—Nunca vamos a encontrarlo, ¿verdad?
Birch estaba mirando la fachada de la Casa de la Risa, fumando un cigarrillo.
—Jefe —insistió Johnson dando un paso hacia su superior—. Decía que…
—Te he oído —lo cortó Birch desviando la mirada hacia la Sala de los Espejos.
Cerca de la entrada había hojas de viejos periódicos revoloteando por el aire. La puerta principal estaba abierta.
¿Una invitación? ¿Un desafío?
—No voy a irme de aquí hasta que ese maldito Niño esté muerto —dijo Birch entre dientes—. Pero tienes razón, podríamos pasarnos días y noches sin encontrarlo. Él, en cambio, podría dar con nosotros en cuanto se le antoje.
—¿Qué vamos a hacer entonces?
Birch hurgó en el bolsillo de su chaqueta y sacó un mechero; observaba otra vez las hojas de los periódicos frente a la Sala de los Espejos.
Abrió el Zippo y encendió la llama.
—Quemaremos todo este maldito sitio —contestó reposadamente—. Si el Niño de la Ira está escondido en el algún lugar, se quemará vivo. Si sale de su escondite, tendrá que dejarse ver, y nosotros estaremos esperándolo. —Miró una vez más la llama del mechero, después a Johnson—. Lo quemaremos.
El primer hombre de la Unidad de Ataque alcanzó fácilmente el tren fantasma. Saltó a la vagoneta del medio y se dio la vuelta para mirar el cuerpo acribillado de su colega.
El tren tomó otra curva y embocó un túnel en el que apenas cabía. Avanzó lentamente por las vías, el interior estaba iluminado ahora por una infernal luz roja.
A lado y lado, el hombre de la Unidad vio una especie de nichos iluminados y cubiertos con plástico transparente en los que estaban expuestas unas cabezas monstruosas.
Le pareció que eran de cera y todas tenían un inquietante aspecto real.

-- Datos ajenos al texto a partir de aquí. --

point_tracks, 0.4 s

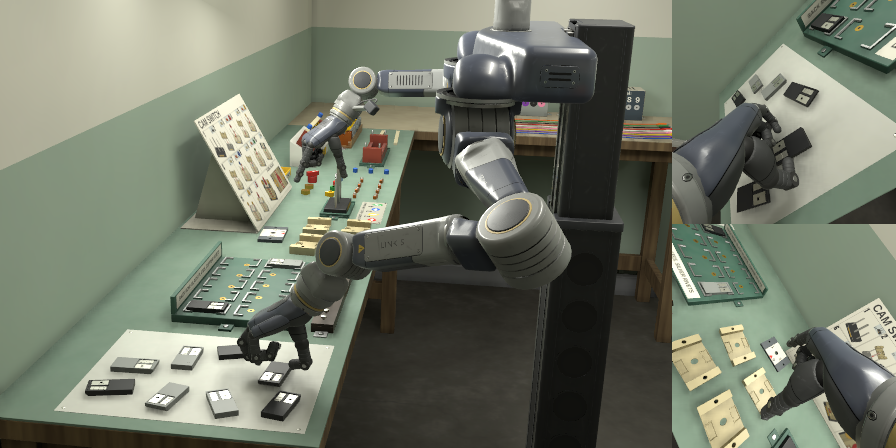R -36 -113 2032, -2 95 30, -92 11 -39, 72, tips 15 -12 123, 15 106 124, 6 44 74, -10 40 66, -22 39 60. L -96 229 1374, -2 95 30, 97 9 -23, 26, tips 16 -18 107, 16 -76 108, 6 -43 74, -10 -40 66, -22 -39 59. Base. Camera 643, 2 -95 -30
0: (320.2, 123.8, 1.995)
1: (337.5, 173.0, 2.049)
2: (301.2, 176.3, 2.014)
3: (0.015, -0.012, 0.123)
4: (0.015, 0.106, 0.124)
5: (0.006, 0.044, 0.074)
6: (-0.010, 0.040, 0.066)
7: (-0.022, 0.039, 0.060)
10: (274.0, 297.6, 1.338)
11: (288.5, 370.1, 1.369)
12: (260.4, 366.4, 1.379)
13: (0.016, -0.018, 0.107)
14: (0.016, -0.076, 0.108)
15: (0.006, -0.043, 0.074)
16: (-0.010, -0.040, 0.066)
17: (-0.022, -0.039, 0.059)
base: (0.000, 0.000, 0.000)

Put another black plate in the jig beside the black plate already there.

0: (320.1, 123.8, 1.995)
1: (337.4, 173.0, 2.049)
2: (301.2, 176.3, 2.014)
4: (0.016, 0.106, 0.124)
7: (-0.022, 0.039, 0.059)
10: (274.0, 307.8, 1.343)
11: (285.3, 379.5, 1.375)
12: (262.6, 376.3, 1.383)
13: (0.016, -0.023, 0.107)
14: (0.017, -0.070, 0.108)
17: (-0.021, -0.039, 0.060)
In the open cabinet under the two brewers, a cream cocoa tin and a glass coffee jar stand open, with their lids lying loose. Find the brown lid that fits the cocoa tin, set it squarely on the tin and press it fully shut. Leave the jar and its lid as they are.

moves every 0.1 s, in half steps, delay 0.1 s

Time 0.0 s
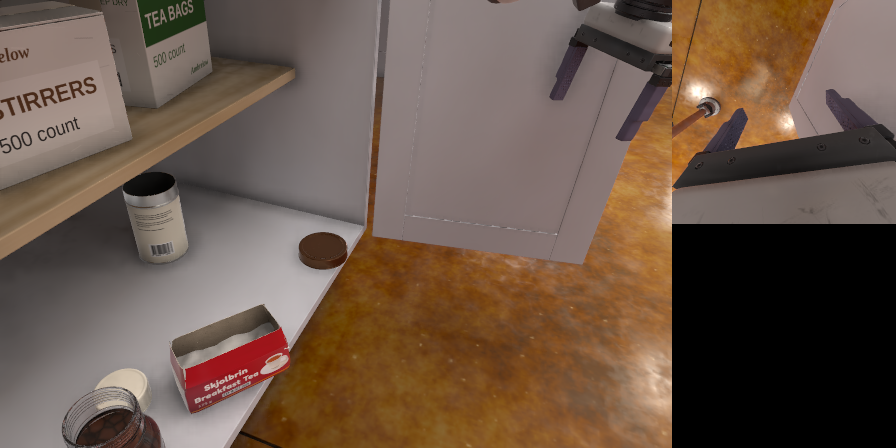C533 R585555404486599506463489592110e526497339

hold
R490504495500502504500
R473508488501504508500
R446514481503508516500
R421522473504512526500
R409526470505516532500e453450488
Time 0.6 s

Vampiros, hombres lobo, zombies y otras monstruosas criaturas lo miraban desde ambos lados del túnel. El ruido ensordecedor de las cadenas retumbaba en sus oídos y en las paredes del túnel. El hombre sintió que la cabeza le iba a estallar.
Aferró la metralleta con manos temblorosas, tenía los ojos desorbitados por el miedo.

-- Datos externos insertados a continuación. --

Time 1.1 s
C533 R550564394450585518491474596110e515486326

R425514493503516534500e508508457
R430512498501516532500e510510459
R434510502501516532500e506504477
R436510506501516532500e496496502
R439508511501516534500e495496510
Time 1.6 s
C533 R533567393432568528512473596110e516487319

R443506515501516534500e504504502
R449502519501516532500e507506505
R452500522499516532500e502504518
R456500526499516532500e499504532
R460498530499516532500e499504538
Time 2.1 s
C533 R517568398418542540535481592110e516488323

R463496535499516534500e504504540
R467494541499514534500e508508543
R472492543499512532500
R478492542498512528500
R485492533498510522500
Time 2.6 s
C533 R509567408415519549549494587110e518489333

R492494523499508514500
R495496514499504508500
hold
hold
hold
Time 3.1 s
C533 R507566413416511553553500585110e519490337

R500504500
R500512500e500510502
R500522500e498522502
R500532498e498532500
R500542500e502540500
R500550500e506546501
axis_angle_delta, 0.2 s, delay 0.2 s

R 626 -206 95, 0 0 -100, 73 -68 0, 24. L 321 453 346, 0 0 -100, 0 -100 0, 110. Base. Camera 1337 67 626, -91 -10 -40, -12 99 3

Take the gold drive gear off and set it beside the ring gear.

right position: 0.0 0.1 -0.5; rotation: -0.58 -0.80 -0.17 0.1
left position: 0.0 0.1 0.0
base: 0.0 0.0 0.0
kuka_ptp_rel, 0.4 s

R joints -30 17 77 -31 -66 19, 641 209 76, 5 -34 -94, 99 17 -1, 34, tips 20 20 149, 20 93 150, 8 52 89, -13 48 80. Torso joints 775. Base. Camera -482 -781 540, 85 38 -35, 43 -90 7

—Vamos —gritó desafiante—. Déjate ver, maldito. Voy a matarte.
El tren avanzó hacia el final del túnel y pasó frente a la cabeza estropeada de una momia egipcia.
—¿Dónde estás? —volvió a gritar el hombre, de pie en su vagoneta cuando pasó delante del rostro quemado de una criatura enmascarada que se parecía al fantasma de la Opera.

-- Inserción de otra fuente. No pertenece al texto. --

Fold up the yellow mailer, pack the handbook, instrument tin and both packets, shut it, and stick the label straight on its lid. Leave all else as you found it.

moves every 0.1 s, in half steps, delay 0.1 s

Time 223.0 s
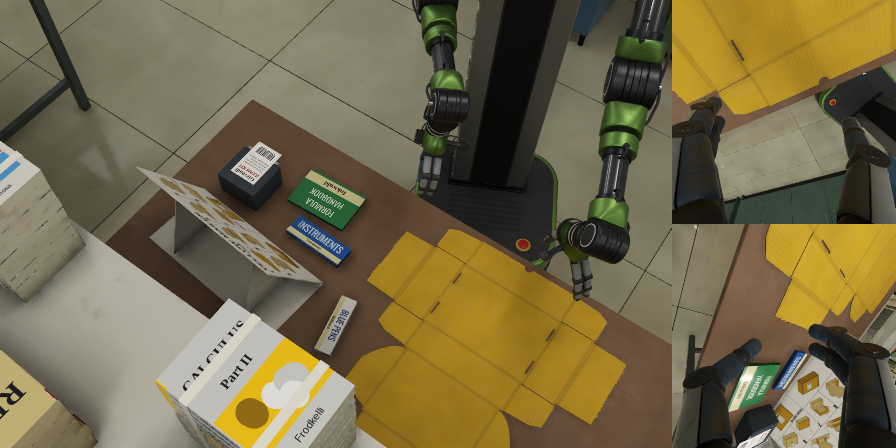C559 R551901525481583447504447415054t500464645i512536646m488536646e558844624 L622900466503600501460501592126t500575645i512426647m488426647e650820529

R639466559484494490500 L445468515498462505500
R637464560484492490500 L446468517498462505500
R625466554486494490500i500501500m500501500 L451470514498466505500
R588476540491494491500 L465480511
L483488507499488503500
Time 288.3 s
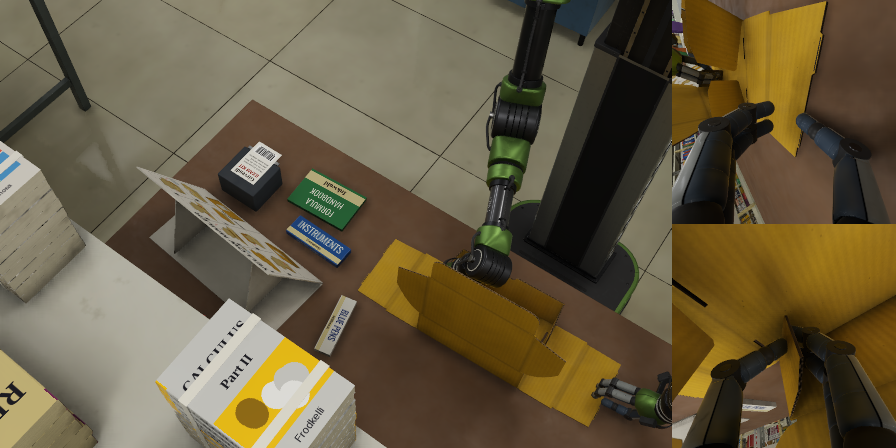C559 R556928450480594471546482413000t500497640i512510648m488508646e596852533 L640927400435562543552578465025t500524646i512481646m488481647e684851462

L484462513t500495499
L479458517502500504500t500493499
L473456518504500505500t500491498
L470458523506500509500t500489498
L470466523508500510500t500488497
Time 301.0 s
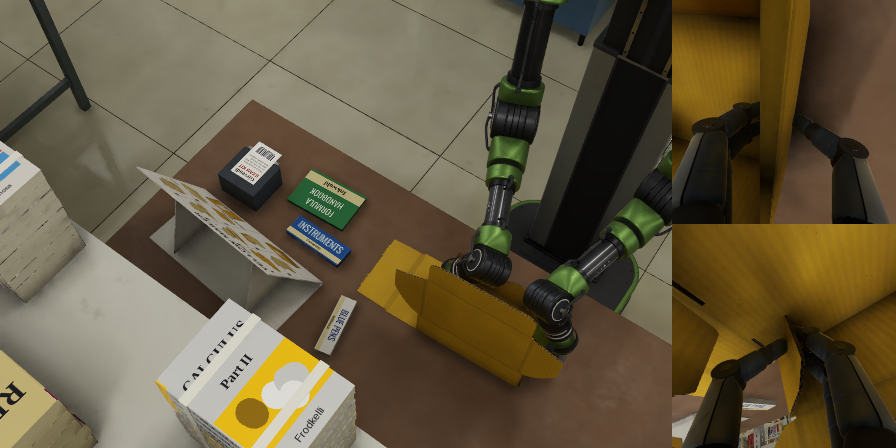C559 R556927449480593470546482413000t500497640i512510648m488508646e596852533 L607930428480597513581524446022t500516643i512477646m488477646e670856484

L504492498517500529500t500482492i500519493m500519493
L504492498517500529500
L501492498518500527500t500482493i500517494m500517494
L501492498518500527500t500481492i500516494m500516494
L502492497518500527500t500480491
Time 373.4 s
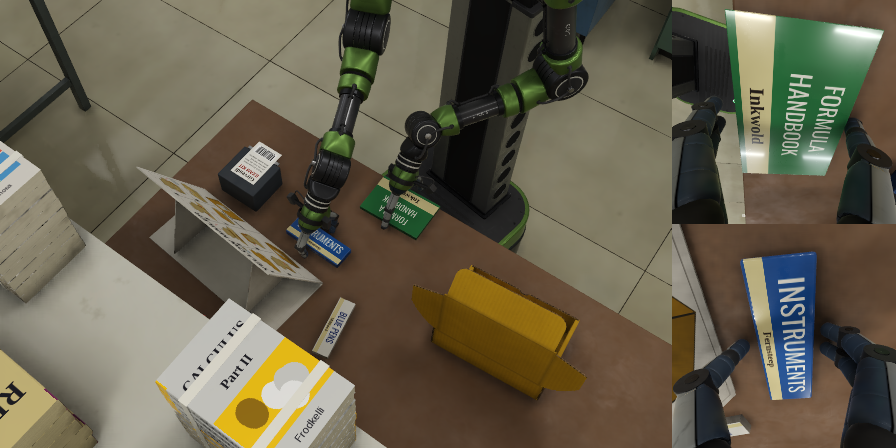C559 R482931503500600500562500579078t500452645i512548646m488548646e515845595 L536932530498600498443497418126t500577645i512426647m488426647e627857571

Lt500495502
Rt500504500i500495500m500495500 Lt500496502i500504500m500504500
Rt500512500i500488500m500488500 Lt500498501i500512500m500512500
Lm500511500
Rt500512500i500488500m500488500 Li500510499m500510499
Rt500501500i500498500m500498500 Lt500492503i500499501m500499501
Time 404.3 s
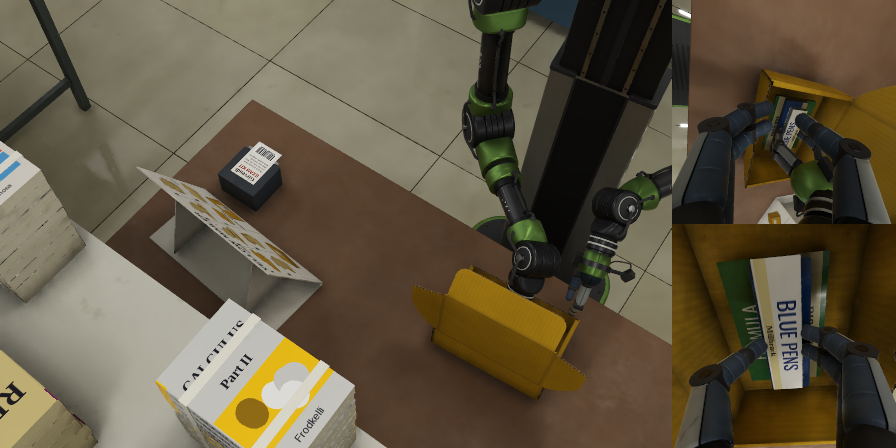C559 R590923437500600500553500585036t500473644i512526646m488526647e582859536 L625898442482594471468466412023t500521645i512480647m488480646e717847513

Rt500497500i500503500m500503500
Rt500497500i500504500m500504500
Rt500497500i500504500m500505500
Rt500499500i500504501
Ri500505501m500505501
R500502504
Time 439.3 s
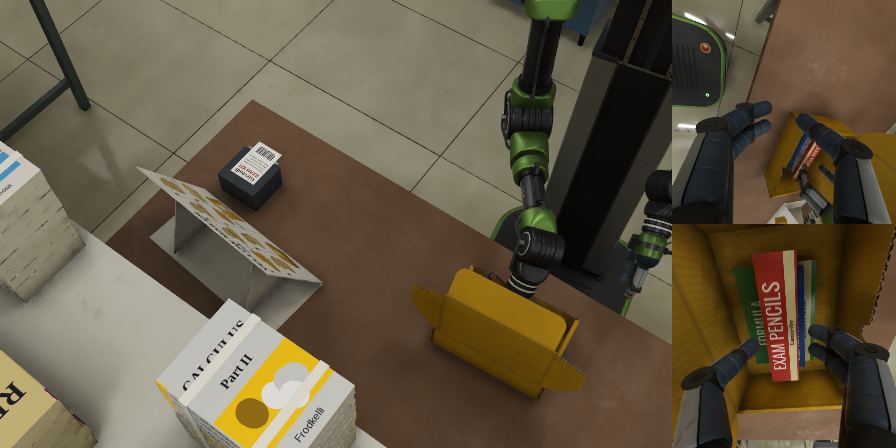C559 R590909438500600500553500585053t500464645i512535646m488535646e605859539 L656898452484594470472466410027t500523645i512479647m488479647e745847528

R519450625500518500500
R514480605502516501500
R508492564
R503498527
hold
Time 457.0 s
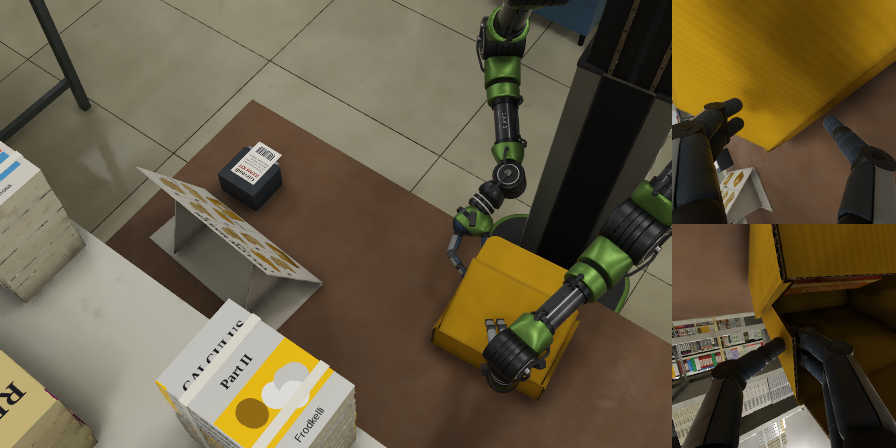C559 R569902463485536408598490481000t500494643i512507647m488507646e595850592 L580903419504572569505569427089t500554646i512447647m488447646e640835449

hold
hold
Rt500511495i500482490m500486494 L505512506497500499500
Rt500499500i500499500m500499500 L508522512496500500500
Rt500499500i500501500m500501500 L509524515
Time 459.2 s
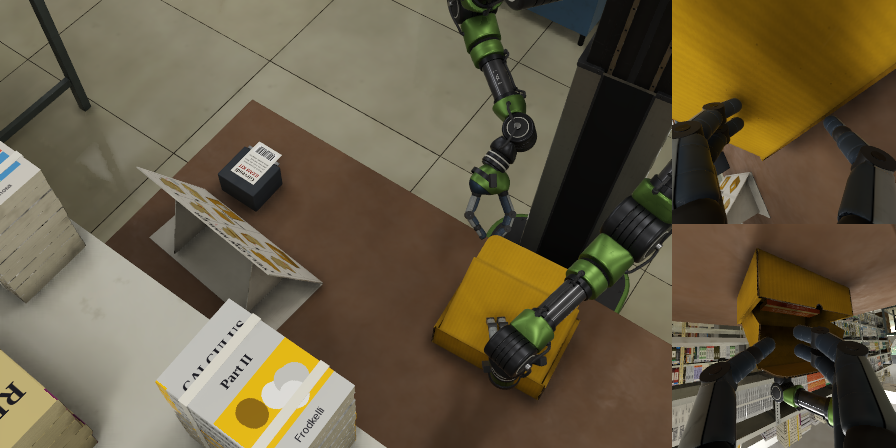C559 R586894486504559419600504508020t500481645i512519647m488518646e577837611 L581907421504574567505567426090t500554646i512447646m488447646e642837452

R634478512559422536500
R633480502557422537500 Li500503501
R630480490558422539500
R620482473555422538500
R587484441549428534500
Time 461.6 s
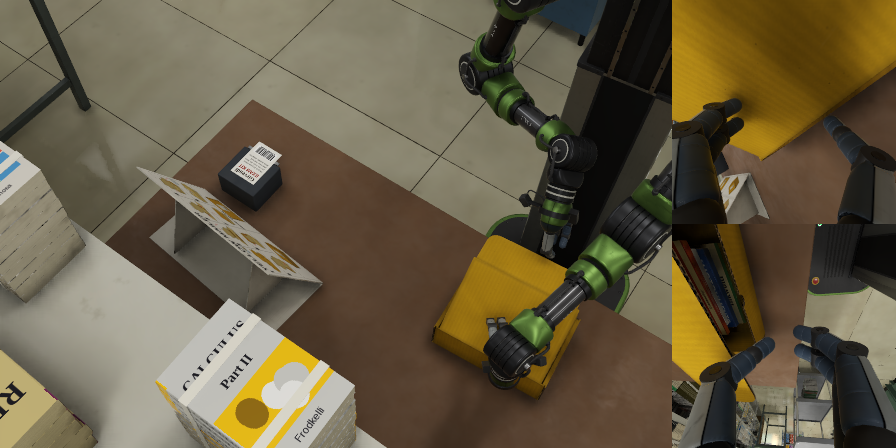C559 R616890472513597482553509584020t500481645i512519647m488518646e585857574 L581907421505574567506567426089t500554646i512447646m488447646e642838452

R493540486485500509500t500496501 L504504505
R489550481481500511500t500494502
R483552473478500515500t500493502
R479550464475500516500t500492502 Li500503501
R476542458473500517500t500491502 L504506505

Disparó una ráfaga contra el techo; pedazos de madera y plástico cayeron a su alrededor mientras el eco de las balas retumbaba.
—Demasiado asustado para asomarte, ¿no? —gritó furiosamente—. Voy a matarte, cabrón.
El tren estaba ya casi al final del túnel.
Cuando llegó ante el último nicho con cabeza, se detuvo. El hombre de la Unidad de Ataque miró furiosamente a su izquierda y se preguntó por qué el tren se había parado allí.
Vio la cabeza de Satán mirándolo. Fue un momento que se le hizo bastante largo, y durante el cual se le heló la sangre.
Paralizado frente a esa cabeza que le devolvía la mirada, no vio una figura que apareció sobre las vías, frente al tren detenido.
El hombre apartó por fin la vista de la cabeza y se fijó en la figura que tenía delante.
Tuvo un momento de absoluta lucidez en el que le pareció haber entendido todas las cosas. En especial, el hecho de que la figura que tenía delante llevaba una metralleta idéntica a la de él.
La MP5K le estaba apuntando directamente. El hombre de la Unidad abrió la boca para decir algo, pero la figura fue más rápida.
El cañón de la metralleta escupió fuego. Las balas acribillaron al policía a una velocidad de mil kilómetros por segundo. Muchas se estrellaron inútilmente contra el chaleco, pero otras impactaron por arriba y por debajo de él.
Una le arrancó los testículos, otras dos le segaron una de las arterias femorales provocando un arco de sangre en el aire. Muchas otras balas le dieron en la cara y en el cuello, le pulverizaron la laringe, le arrancaron una oreja y le destrozaron la frente y la boca abierta. Algunas otras le traspasaron el cráneo llevándose con ellas trozos de hueso y de masa encefálica.
El hombre de la Unidad trastabilló en el vagón y cayó de lado contra la pared del túnel.
El asesino avanzó hacia él y volvió a apretar el gatillo, pero el arma estaba vacía.
No importaba. La figura aferró el cuchillo que llevaba encima.